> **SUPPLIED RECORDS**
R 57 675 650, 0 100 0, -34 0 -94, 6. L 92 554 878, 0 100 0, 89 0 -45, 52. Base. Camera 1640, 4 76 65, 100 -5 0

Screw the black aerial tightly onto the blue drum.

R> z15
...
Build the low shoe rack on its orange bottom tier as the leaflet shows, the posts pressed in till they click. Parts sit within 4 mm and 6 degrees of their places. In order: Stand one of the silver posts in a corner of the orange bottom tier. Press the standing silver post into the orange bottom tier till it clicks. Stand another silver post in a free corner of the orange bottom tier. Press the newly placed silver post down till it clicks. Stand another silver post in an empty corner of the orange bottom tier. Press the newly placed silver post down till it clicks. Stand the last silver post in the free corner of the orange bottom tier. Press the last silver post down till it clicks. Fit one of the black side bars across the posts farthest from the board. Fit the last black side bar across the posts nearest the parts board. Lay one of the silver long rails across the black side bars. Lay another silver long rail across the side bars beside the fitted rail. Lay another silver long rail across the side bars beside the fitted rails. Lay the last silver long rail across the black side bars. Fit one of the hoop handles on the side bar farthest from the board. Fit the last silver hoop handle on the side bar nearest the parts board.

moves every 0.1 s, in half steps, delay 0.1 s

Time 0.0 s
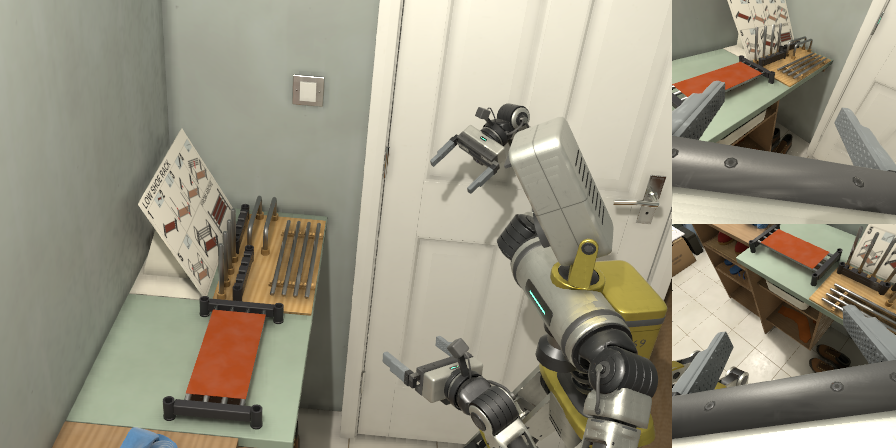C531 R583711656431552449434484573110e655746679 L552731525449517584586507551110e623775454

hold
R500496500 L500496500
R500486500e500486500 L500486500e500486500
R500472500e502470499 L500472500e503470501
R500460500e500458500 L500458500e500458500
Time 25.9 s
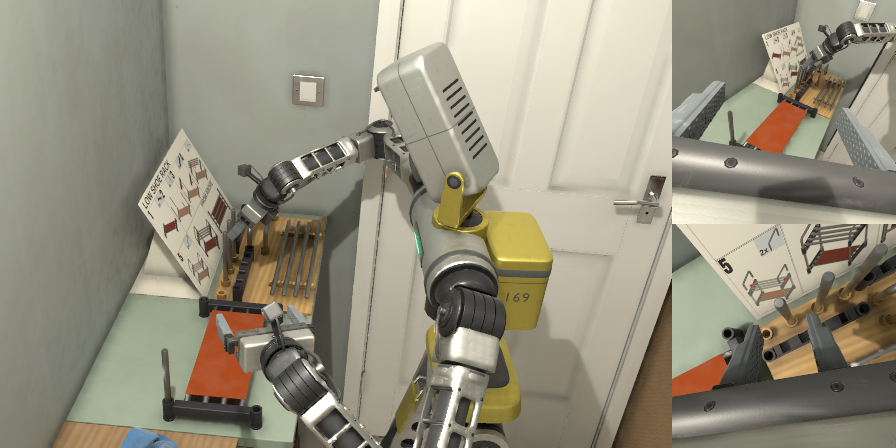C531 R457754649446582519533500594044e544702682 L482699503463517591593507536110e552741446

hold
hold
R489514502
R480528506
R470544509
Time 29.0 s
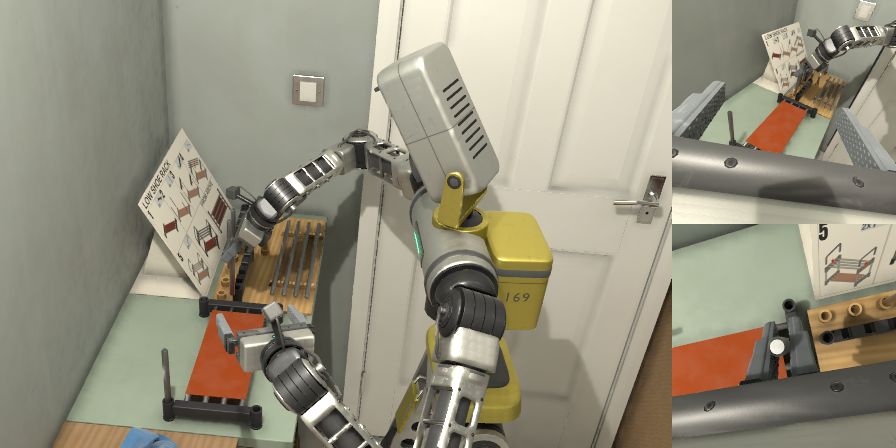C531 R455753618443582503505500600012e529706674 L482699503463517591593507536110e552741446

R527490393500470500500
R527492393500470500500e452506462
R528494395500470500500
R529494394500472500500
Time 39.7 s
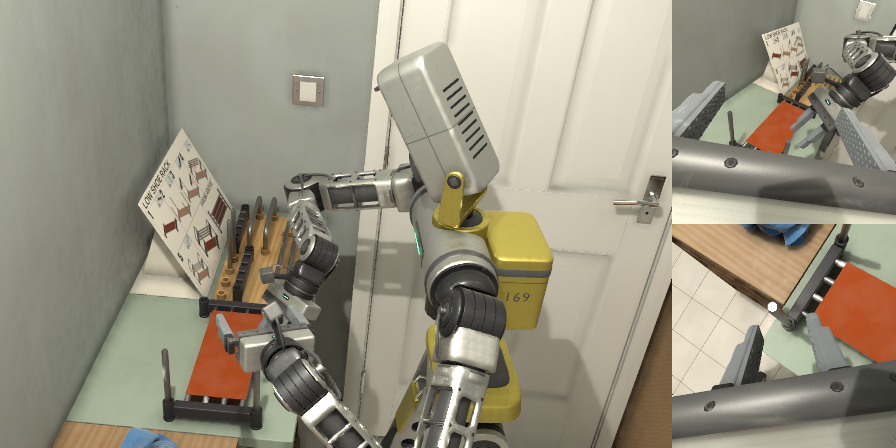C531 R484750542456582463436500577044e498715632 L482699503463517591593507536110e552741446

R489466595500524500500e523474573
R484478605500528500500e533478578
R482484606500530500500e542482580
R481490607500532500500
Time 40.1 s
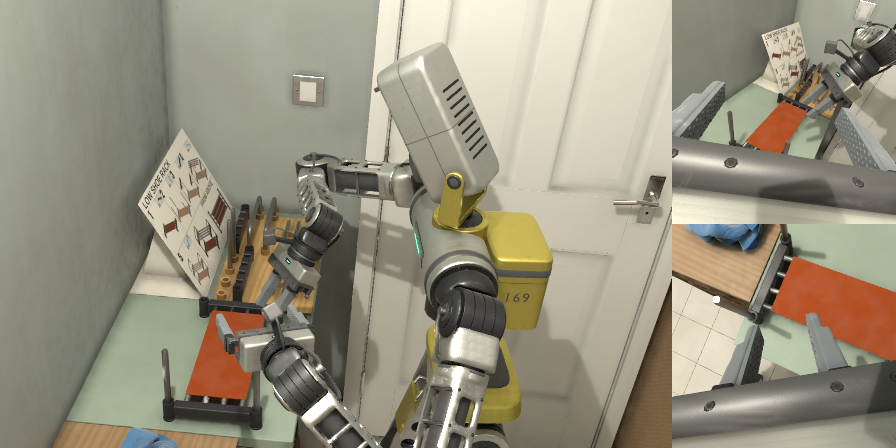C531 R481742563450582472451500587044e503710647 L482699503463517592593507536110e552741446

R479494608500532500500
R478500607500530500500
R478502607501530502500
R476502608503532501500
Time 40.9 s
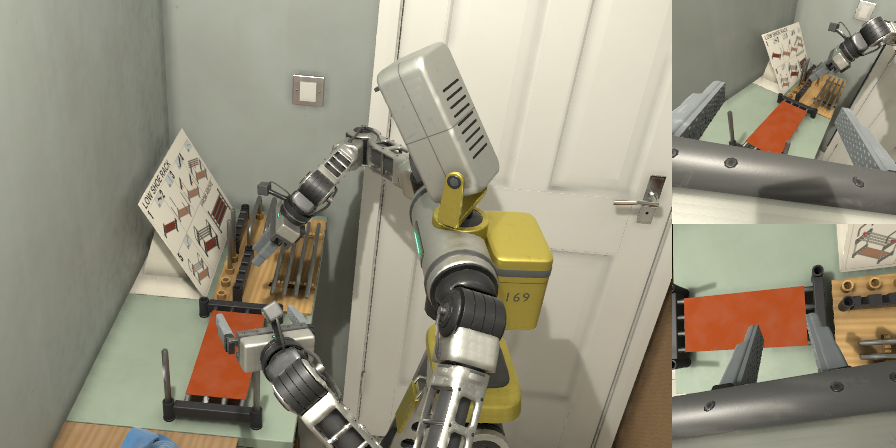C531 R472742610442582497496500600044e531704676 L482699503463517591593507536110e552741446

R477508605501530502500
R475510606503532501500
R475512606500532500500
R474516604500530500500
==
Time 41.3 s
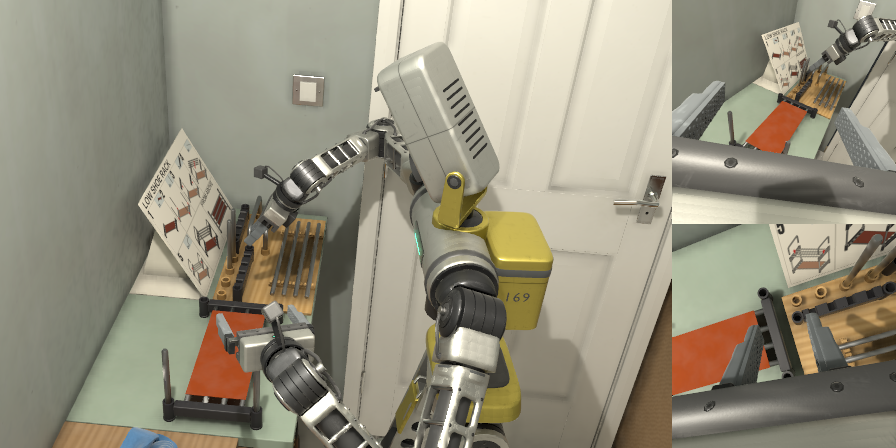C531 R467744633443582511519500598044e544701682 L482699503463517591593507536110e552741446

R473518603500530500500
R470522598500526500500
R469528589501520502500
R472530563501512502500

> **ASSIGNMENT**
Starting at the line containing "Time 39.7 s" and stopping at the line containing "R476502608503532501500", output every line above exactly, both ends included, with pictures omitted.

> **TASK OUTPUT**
Time 39.7 s
C531 R484750542456582463436500577044e498715632 L482699503463517591593507536110e552741446

R489466595500524500500e523474573
R484478605500528500500e533478578
R482484606500530500500e542482580
R481490607500532500500
Time 40.1 s
C531 R481742563450582472451500587044e503710647 L482699503463517592593507536110e552741446

R479494608500532500500
R478500607500530500500
R478502607501530502500
R476502608503532501500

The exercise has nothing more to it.